The posterior standard deviations are highly correlated but slightly larger for the TMB
estimates than R-INLA
.
## Warning: Removed 112 rows containing missing values (geom_point).
The point estimates from the TMB
and R-INLA
models above are slightly different from those reported in the Morris tutorial using full Bayesian inference in Stan or R-INLA
.
These are reproduced by changing the strategy to control.inla = list(strategy="laplace")
.
inla_full <- inla(inla_formula, family = "poisson", E = E,
data = tmbdata[c("region", "y", "x", "E")],
control.fixed = list(prec = 1/25, prec.intercept = 1/25),
control.inla = list(strategy="laplace"))
inla_full$summary.fixed
inla_full$internal.summary.hyperpar
The package tmbstan
can be used to sample from the posterior distribution with the TMB
model objects created above.
library(tmbstan)
stanfit1 <- tmbstan(obj1, refresh = 0)
stanfit2 <- tmbstan(obj2, refresh = 0)
print(stanfit1, digits = 3, par = c("beta0", "beta1", "log_sigma", "logit_phi", "lp__"))

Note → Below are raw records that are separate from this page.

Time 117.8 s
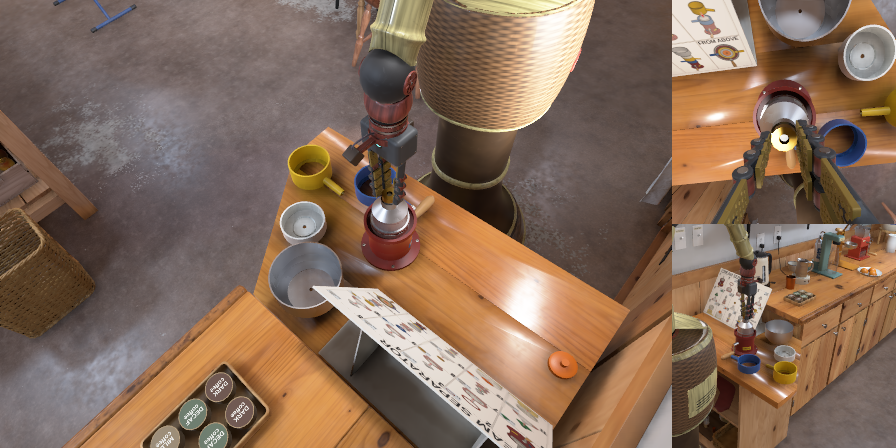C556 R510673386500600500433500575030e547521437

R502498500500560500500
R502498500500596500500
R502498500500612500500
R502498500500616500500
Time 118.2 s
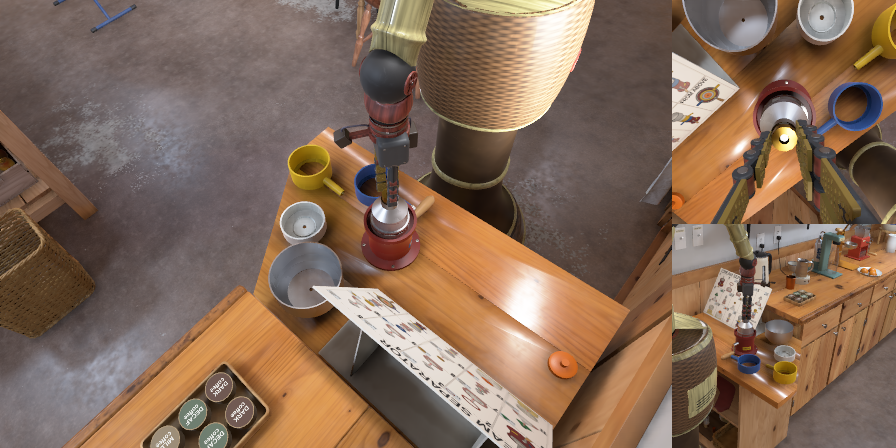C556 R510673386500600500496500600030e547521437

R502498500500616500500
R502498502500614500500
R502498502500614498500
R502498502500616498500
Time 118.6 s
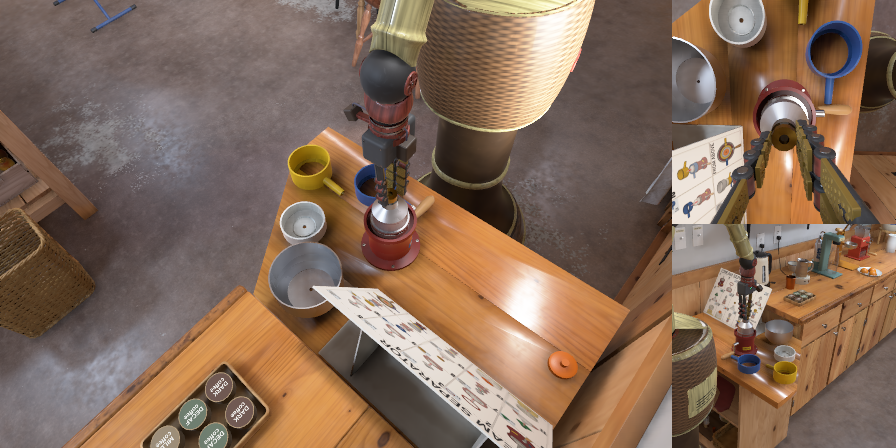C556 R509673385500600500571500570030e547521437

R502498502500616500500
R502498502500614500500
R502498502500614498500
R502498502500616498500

## Inference for Stan model: file18022163e345.
## 4 chains, each with iter=2000; warmup=1000; thin=1;
## post-warmup draws per chain=1000, total post-warmup draws=4000.
##
## mean se_mean sd 2.5% 25% 50% 75% 97.5%
## beta0 -0.220 0.003 0.124 -0.468 -0.301 -0.219 -0.137 0.024
## beta1 0.368 0.004 0.129 0.108 0.283 0.369 0.454 0.631
## log_sigma -0.678 0.007 0.160 -0.996 -0.783 -0.678 -0.574 -0.358
## logit_phi 3.110 0.094 2.267 -0.165 1.536 2.706 4.224 8.825
## lp__ -243.431 0.281 8.889 -261.710 -249.285 -243.222 -237.306 -226.838
## n_eff Rhat
## beta0 1283 1.001
## beta1 1121 1.002
## log_sigma 489 1.013
## logit_phi 581 1.009
## lp__ 1003 1.000
##
## Samples were drawn using NUTS(diag_e) at Wed Oct 19 13:48:51 2022.

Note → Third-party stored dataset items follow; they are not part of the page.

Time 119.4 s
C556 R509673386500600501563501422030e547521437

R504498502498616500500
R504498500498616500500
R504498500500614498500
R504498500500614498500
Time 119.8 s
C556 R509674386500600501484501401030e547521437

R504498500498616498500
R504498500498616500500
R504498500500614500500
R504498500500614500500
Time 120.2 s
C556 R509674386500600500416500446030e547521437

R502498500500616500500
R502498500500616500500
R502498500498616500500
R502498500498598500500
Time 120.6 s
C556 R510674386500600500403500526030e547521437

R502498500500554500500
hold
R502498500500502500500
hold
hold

## For each parameter, n_eff is a crude measure of effective sample size,
## and Rhat is the potential scale reduction factor on split chains (at
## convergence, Rhat=1).
print(stanfit2, digits = 3, par = c("beta0", "beta1", "log_sigma", "logit_phi", "lp__"))
## Inference for Stan model: file180224432a09.

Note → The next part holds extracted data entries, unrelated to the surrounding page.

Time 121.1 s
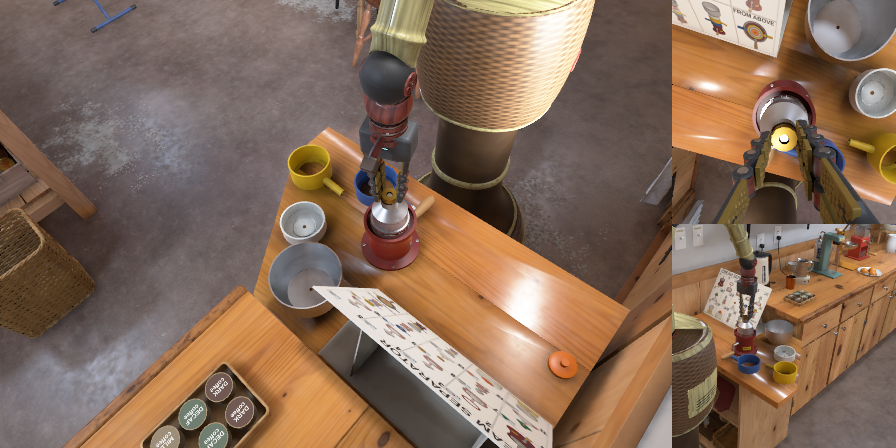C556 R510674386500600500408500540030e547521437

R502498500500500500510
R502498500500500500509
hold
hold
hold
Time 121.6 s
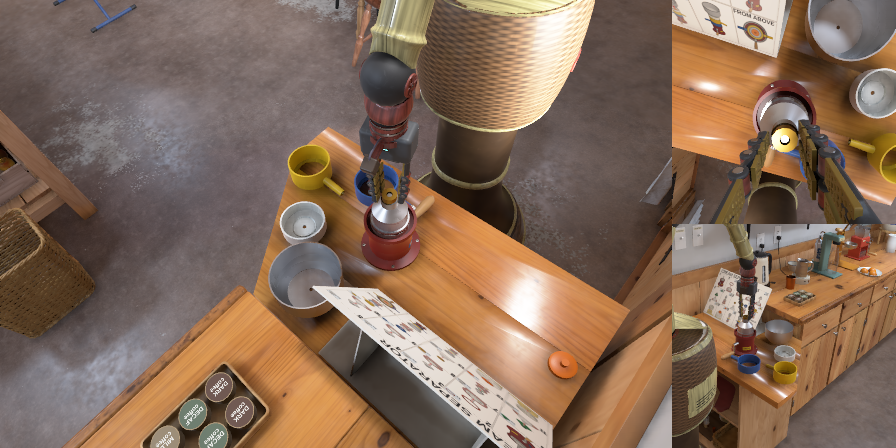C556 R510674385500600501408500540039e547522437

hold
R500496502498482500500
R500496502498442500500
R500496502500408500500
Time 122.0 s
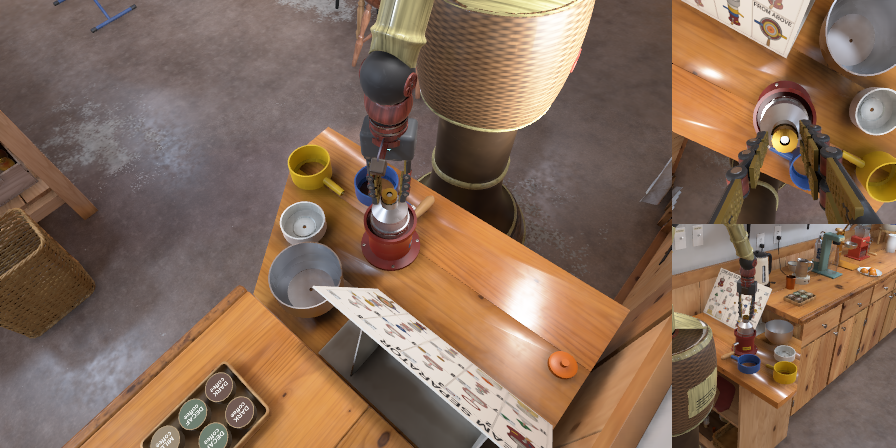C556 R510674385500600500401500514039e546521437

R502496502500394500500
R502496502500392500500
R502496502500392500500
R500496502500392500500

## 4 chains, each with iter=2000; warmup=1000; thin=1;
## post-warmup draws per chain=1000, total post-warmup draws=4000.
##
## mean se_mean sd 2.5% 25% 50% 75% 97.5%
## beta0 -0.223 0.003 0.128 -0.474 -0.310 -0.224 -0.138 0.023
## beta1 0.373 0.004 0.133 0.103 0.286 0.378 0.460 0.627
## log_sigma -0.678 0.004 0.162 -1.003 -0.786 -0.675 -0.573 -0.359
## logit_phi 2.410 0.165 1.338 -0.085 1.467 2.363 3.299 5.017
## lp__ -81.471 4.016 31.951 -135.900 -105.626 -83.772 -60.819 -14.913
## n_eff Rhat
## beta0 1547 1.002
## beta1 1378 1.003
## log_sigma 1519 1.001
## logit_phi 66 1.063
## lp__ 63 1.069
##
## Samples were drawn using NUTS(diag_e) at Wed Oct 19 13:49:46 2022.
## For each parameter, n_eff is a crude measure of effective sample size,
## and Rhat is the potential scale reduction factor on split chains (at
## convergence, Rhat=1).
The estimates from stanfit1
, using the Morris tutorial parameterisation, match closely to the full R-INLA
results.
For the second parameterisation, the \(\hat R\) estimate for the logit_phi
parameter is large and the number of effective samples is low, indicating poor convergence for this parameter.
This highlights that direct parameterisation of \(\mathbf{b}\) is not optimal for HMC inference, at least in this case.